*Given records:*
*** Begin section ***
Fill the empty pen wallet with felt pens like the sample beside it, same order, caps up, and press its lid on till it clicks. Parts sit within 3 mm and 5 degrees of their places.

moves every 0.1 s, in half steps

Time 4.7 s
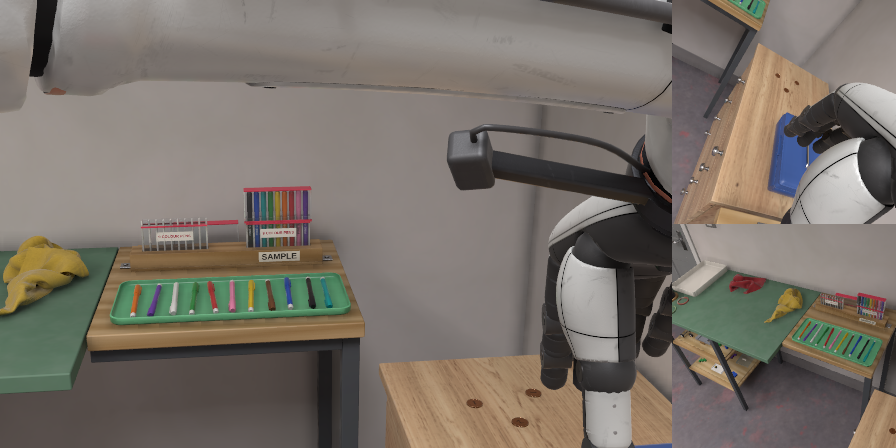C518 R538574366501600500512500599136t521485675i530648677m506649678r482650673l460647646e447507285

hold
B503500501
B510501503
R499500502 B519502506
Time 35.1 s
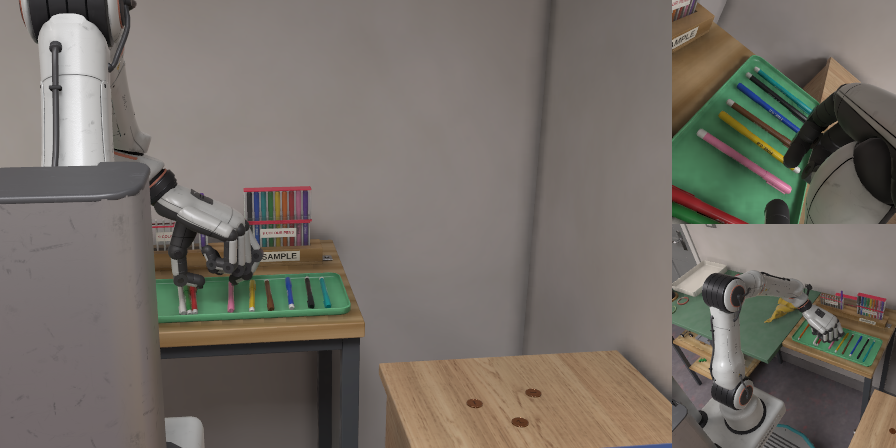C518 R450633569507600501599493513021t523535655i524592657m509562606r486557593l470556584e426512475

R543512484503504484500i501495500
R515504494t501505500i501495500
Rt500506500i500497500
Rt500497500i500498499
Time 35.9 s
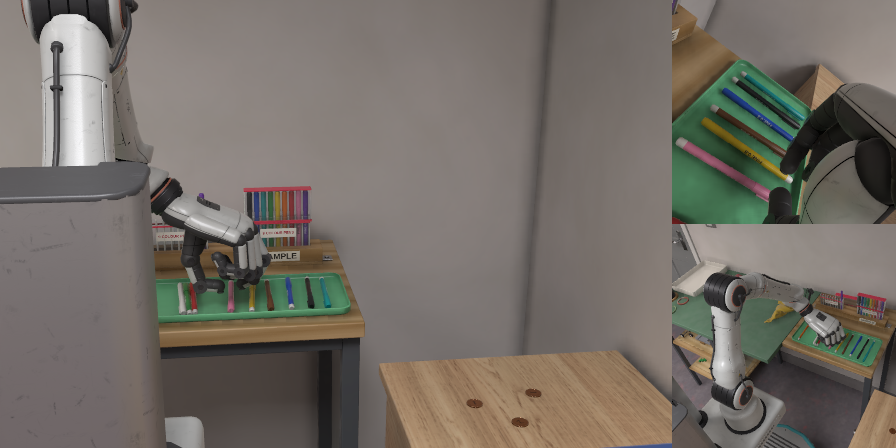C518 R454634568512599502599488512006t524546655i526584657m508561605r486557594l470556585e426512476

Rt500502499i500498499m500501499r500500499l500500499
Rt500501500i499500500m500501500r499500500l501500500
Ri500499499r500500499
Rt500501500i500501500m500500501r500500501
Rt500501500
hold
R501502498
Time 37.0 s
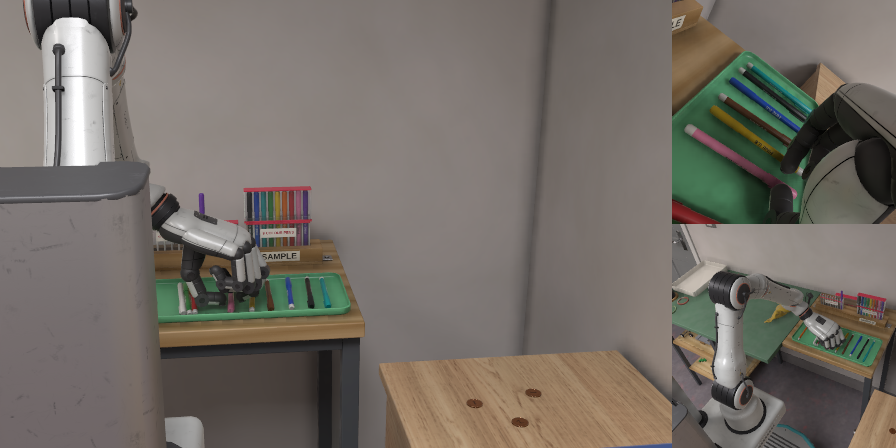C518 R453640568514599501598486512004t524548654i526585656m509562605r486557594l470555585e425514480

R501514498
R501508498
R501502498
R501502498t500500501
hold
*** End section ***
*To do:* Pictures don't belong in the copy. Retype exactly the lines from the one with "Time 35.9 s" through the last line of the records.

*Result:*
Time 35.9 s
C518 R454634568512599502599488512006t524546655i526584657m508561605r486557594l470556585e426512476

Rt500502499i500498499m500501499r500500499l500500499
Rt500501500i499500500m500501500r499500500l501500500
Ri500499499r500500499
Rt500501500i500501500m500500501r500500501
Rt500501500
hold
R501502498
Time 37.0 s
C518 R453640568514599501598486512004t524548654i526585656m509562605r486557594l470555585e425514480

R501514498
R501508498
R501502498
R501502498t500500501
hold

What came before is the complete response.